Shoes galore. Seven new black dresses, each of which looked identical to the last. Four leather jackets. Five winter coats. More makeup than she could use in years. Special soaps and moisturizers and cleansers and creams. Belts and scarves and gloves. Perfume. An eight-ounce bottle of bubble bath that cost $179. “I thought Faith might like that for Christmas,” she said unconvincingly.

“It’s February.”

“So? I like to shop all through the year.”

“Hadley, we can’t afford this!” he barked, and she folded her arms and stared at him patiently.
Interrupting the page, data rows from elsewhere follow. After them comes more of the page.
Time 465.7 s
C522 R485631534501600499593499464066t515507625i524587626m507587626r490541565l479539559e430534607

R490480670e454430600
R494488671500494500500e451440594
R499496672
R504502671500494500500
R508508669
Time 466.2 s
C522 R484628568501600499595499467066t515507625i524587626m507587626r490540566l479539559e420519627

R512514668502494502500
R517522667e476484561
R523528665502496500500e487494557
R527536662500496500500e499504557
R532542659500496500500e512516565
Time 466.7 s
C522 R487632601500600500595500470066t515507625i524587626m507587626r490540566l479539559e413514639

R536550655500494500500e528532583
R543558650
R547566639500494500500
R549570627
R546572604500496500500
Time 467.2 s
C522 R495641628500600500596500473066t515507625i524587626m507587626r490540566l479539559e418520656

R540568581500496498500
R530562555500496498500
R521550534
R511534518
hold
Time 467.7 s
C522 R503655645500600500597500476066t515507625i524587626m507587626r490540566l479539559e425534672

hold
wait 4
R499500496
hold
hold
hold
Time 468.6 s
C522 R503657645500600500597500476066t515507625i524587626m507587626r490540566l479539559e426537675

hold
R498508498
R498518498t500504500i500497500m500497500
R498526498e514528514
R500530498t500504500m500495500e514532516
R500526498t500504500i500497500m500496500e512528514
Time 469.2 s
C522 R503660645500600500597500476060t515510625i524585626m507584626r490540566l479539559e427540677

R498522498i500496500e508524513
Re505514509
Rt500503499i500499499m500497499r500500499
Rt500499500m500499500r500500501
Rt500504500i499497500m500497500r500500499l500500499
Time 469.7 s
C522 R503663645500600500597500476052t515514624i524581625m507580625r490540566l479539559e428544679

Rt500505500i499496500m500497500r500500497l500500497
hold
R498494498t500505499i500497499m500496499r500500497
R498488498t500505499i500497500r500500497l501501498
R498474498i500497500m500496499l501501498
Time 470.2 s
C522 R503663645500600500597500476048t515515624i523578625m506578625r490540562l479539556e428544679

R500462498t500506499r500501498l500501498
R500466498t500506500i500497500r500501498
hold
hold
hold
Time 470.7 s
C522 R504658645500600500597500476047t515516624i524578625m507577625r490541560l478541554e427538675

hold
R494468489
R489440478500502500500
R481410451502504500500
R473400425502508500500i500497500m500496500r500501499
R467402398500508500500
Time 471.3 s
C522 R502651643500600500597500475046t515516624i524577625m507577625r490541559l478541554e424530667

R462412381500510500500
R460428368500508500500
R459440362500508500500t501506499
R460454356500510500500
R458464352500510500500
“Jack, we can. I know you’re on the stingy side, but that wasn’t how I was raised. Where I come from, a man takes care of his woman.”

“By take care of you mean go into debt?”

“Fine. I did a little retail therapy.”

“Maybe you should try the regular kind.”

“That was uncalled for,” she said. “You have no idea how lonely it is for me! You’re at work all day long!”

“People who work for a living generally work all day long, Hadley.”

“Well, you misled me, then! I thought you were—” She stopped abruptly

“You thought I was what?”

Rich. That’s what she’d thought. And he’d always thought he was—he paid his bills, owned a home, bought a new truck every 125,000 miles, didn’t have debt (until now) and put a modest amount in the stock market and savings.

But he wasn’t rich. Not by Hadley’s standards, anyway.

She looked straight ahead. “I thought you’d value our time together more.”

“How do I not value our time together, Hadley?”

“You always put your family first. You spend more time with your father than you do with me.”

“I work with my father.”

“That Mrs. Johnson growls at me any time I even look at her, and your sisters are horrible!”

“My sisters aren’t horrible, Mrs. Johnson growls at everyone and they’re not the reason you spent twenty thousand dollars on clothes.”

“You’re overreacting. I’m sorry you don’t think I’m worth it, after all I do to try to make you happy.” There was a challenge in her eyes.

“This is practically hoarding, and it’s money we don’t have.” He picked up a pair of long white gloves, the kind a woman would wear to...well, hell, he didn’t know. “You forged my signature on three credit card applications, which is illegal, for one, and for two, means your own credit must be shot to hell. You’re hiding things around the house because you know you shouldn’t be spending so much. This is not how a responsible adult behaves.”